A distinctive feature of Ozyornaya is the absence of ice cover in winter: the river freezes only in its mouth part. Because the river has a considerable geothermal underground inflow and has a steady, fast current throughout its course, ice does not form during the cold season. The source of the river in the Kurile Lake also plays a role in this, since it provides the inflow of warmer water from the lake deeper layers, thus preventing ice formation in winter. In general, the combination of underground inflow and inflow from the lake leads to a smoothed river regime with high mean water levels in all seasons.

The abundance of geothermal resources in the region is exploited by the Pauzhetskaya geothermal power plant, the oldest geothermal plant in Russia. It is located near the Pauzhetka river, one of its tributaries.
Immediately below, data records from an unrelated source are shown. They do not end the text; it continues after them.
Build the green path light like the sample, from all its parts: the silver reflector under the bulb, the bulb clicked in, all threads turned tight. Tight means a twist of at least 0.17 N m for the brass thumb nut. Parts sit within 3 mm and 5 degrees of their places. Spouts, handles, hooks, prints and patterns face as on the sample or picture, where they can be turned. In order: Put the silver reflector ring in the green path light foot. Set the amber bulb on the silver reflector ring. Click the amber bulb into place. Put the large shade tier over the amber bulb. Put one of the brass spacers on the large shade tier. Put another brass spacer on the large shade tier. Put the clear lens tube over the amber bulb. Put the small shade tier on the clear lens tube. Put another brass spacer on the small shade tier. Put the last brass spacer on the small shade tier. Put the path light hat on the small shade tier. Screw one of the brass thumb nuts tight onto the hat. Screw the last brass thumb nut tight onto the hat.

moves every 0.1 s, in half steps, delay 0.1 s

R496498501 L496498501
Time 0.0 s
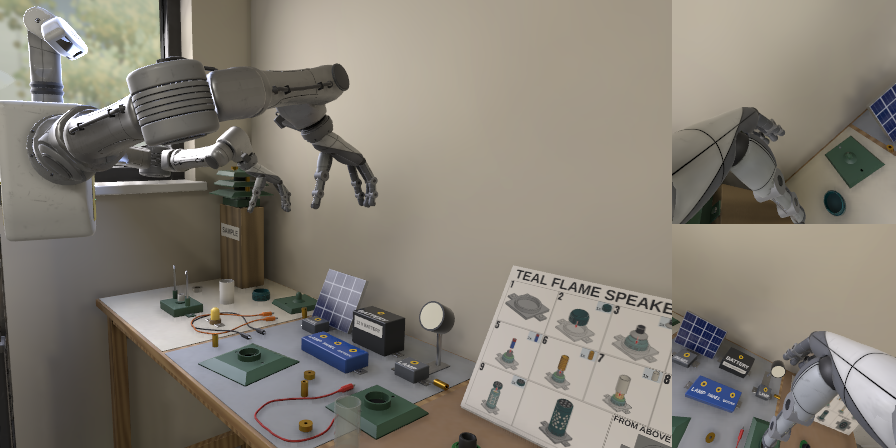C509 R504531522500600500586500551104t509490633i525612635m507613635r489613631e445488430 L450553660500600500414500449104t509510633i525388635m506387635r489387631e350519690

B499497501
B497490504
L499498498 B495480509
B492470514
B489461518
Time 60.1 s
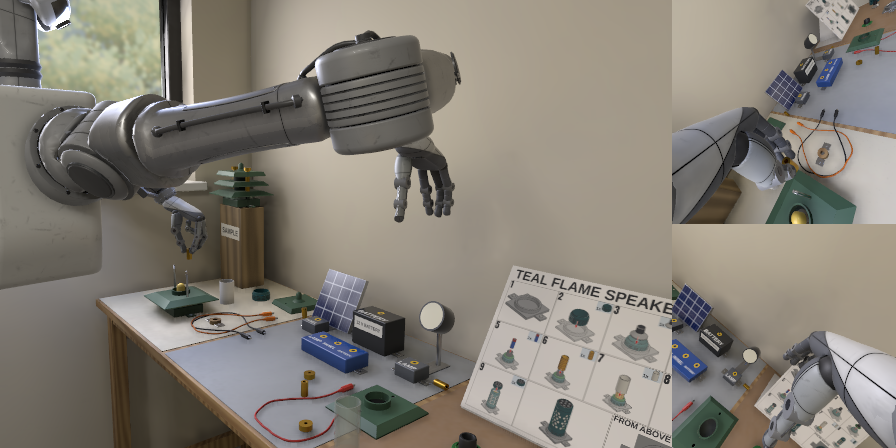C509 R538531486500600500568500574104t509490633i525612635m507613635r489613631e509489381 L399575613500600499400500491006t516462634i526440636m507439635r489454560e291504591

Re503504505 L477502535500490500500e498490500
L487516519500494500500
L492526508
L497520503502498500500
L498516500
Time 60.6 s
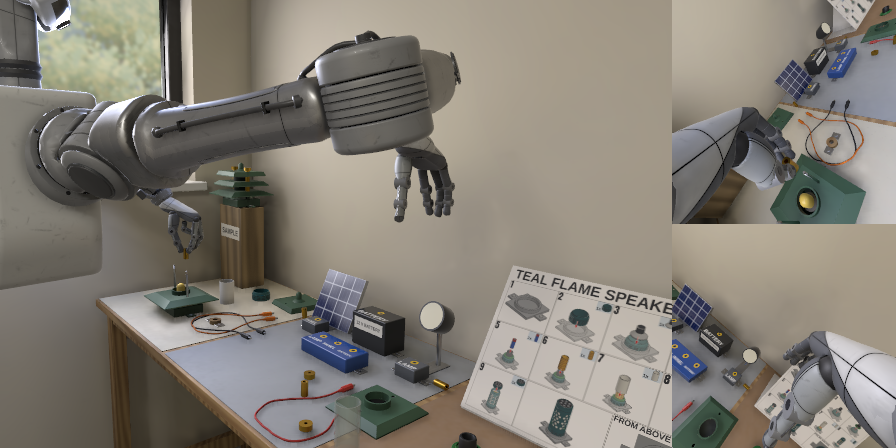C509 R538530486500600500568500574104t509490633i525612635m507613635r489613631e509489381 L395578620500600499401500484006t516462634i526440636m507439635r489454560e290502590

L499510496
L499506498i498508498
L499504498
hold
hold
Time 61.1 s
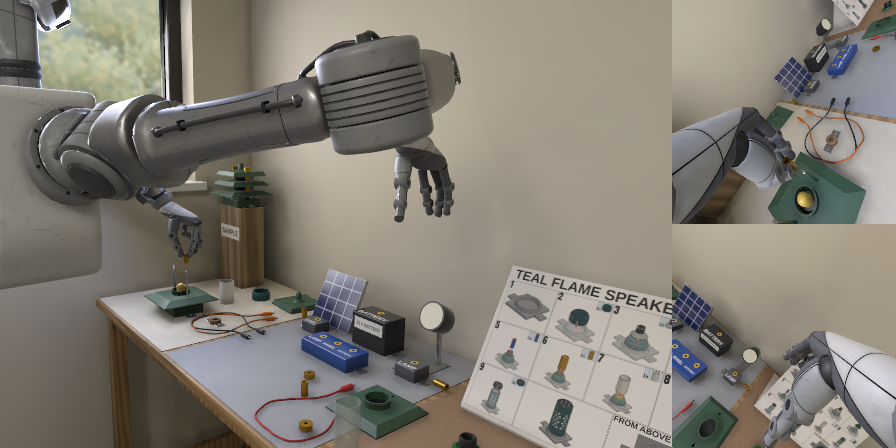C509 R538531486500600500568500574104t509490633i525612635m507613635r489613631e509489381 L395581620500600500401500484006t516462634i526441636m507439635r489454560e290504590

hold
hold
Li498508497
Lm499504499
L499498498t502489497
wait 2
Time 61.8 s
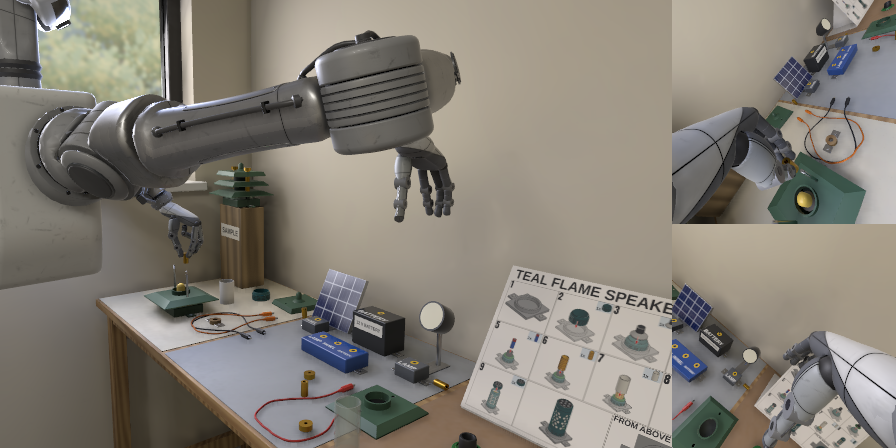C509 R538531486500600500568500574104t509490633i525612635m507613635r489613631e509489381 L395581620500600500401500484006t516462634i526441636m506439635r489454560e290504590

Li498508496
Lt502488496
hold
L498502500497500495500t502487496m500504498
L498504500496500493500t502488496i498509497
The settlements of Ozyornovsky and Zaporozhye are located near the mouth of the Ozyornaya River and are centers of local fishing. There is also a Research Fisheries Center station on the river; it monitors the spawning of salmon and the development of its juveniles.

The specific nature of Ozyornaya is preferable for some fish species. It has the biggest herd of sockeye salmon in the Pacific Asia and therefore has a special status in the Kamchatka-Kuril subzone.